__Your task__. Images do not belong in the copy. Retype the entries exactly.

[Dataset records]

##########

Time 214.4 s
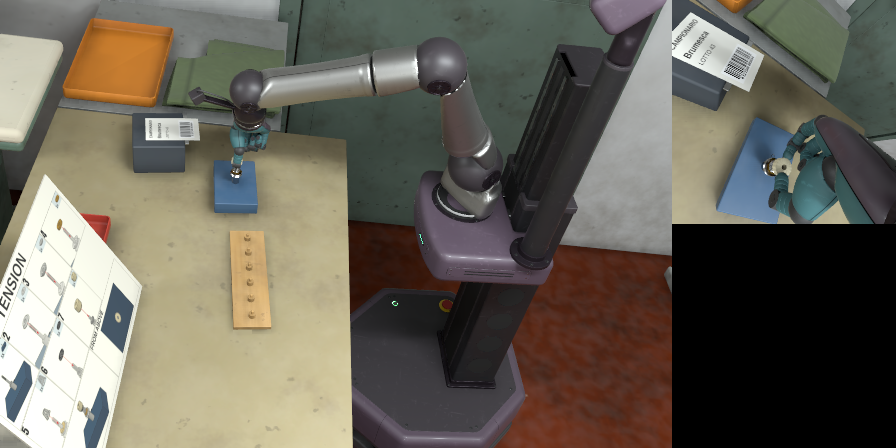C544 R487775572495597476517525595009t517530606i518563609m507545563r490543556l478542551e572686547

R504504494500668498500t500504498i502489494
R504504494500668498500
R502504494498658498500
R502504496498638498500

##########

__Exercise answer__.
Time 214.4 s
C544 R487775572495597476517525595009t517530606i518563609m507545563r490543556l478542551e572686547

R504504494500668498500t500504498i502489494
R504504494500668498500
R502504494498658498500
R502504496498638498500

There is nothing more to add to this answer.